Thanks for offering!
Well, I’m currently at a private practice and and have learned from experience how cut throat contract and financial negotiations can be. This is my 3rd practice. I have learned that certain owners just don’t want a partner(even though they promise this), instead they want a workhorse doing procedures all day for a salary. I’ll tell you, I work hard, but also now understand when to cut my loses.
With that in mind, it’s hard to ask about what is a relevant topic unless I’m in the midst of a scenario.
I will say, the “contract gotchas” definitely raised an eyebrow. Besides non-competes(which are discussed to death) maybe there are other ones that you may consider valuable?
A few high level thoughts
-Indemnification: Always have an attorney review this section. You’ll want it to be mutual and make sure it is not too strong. Basically this means you’d hold your “boss”/partner harmless from any expenses incurred that may not be covered by your malpractice policy, generally for your misconduct. Indemnification language is pretty standard in many independent contractor arrangements when you carry your own malpractice but is sometimes part of employment agreements as well. Depending on language, if your boss is named in an action (a patient alleges you sexually harassed them or alleged you seemed impaired when you botched a procedure), there’s an argument you need to pay your bosses legal bills. You’ll want to make sure it’s not too overbearing and cuts both ways (Mutual indemnification)

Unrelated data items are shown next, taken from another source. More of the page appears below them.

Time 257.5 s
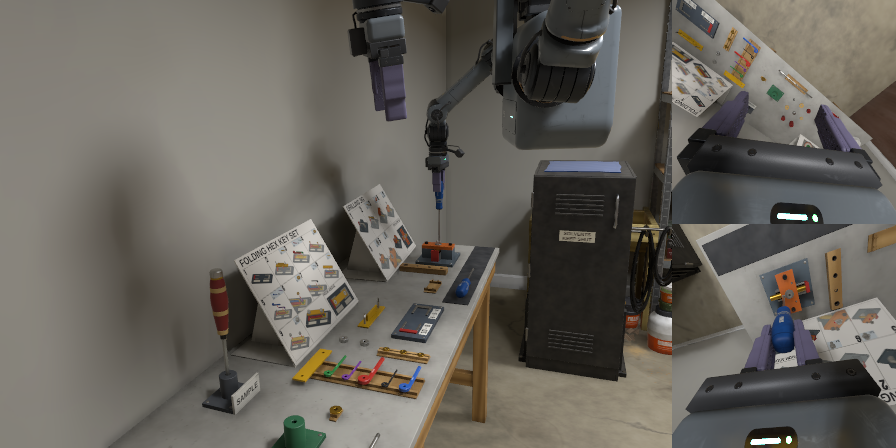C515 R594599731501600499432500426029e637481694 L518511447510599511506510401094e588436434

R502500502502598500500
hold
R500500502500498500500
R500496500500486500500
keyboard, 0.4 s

Non disparagement clause: let’s say you and your boss are oil and water and it doesn’t work out unrelated to your clinical aptitude. This prevents him from badmouthing you to the hospital CEO impacting your future employment
-Intellectual property language: Make sure it’s clear who owns “what”. If you write a book during your off hours or develop a device on your garage- that should belong to you and not your employer. However if you are developing something during work hours with your employer’s resources/staff/supplies, your employer may have a right to the profits from it (surgeons/proceduralists tend to make the biggest deal out this)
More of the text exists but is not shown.